Methods: KM mice were randomly divided into five groups: Control, LPS, Peimine low-dose (PM-L, 0.1 mg/kg), medium-dose (PM-M, 1 mg/kg), and high-dose (PM-H, 10 mg/kg) groups. Mice in the PM treatment groups received intraperitoneal injection of Peimine at different doses, while the mice in control and LPS groups received physiological saline. Afterwards, mice in the LPS and PM groups were subjected to intranasal instillation of LPS to establish the model of acute lung injury. The wet-to-dry (W/D) weight ratio of lung tissues was calculated, and H&E staining was performed to observe pathological changes in the lung tissues. Serum levels of tumor necrosis factor-alpha (TNF-α), interleukin-6 (IL-6), interleukin-1β (IL-1β), and MDA were measured using ELISA kits. Western blot was employed to assess the expression of NF-κB, IκBα, phospho-IκBα, Nrf2, HO-1, and SOD2 in lung tissues. RT-PCR quantified the mRNA levels of Nrf2 and its downstream genes HO-1 and NQO1. Additionally, RAW264.7 cells were treated with various drug concentrations for 24 hours followed by LPS exposure (100 ng/mL) for another 24 hours.

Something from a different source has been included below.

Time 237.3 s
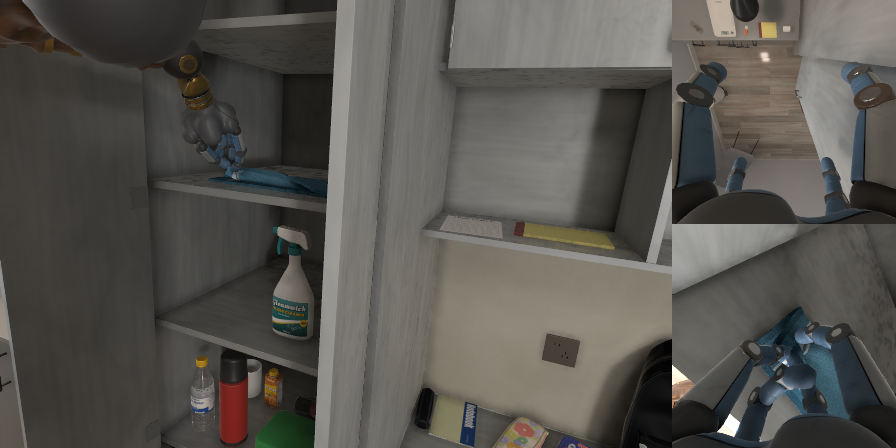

Prior to treatment of RAW264.7 cells with PM and LPS, the ML385+PM group was pre-treated with ML385 (3 μM) for 4 hours. ELISA kits were used to measure TNF-α, IL-6, IL-1β, and MDA in cell supernatants, while ROS levels were determined using a ROS assay kit.
Results: Compared with the model group, pretreatment with PM significantly reduced the lung tissue W/D weight ratio, ameliorated lung tissue pathological changes, and inhibited the secretion of TNF-α, IL-6, and IL-1β in bronchoalveolar lavage fluid. PM inhibited the LPS-induced elevation in lung tissue MDA levels, SOD2 consumption, and ROS levels. Furthermore, PM suppressed LPS-induced NF-κB activation and nuclear translocation, while significantly enhancing the protein expression of Nrf2 and HO-1 and increasing the mRNA levels of Nrf2 and its downstream genes, such as HO-1 and NQO1. In RAW264.7 cells, LPS induction led to elevated IL-1β, IL-6, TNF-α, MDA, and ROS levels, which were significantly suppressed by PM treatment. However, the antioxidative and anti-inflammatory effects of PM were effectively blocked by inhibiting the Nrf2 pathway.
Conclusion: PM effectively ameliorates LPS-induced lung injury, primarily through inhibition of the NF-κB pathway, and activation of the Nrf2 pathway, alongside a reduction in the release of inflammatory factors.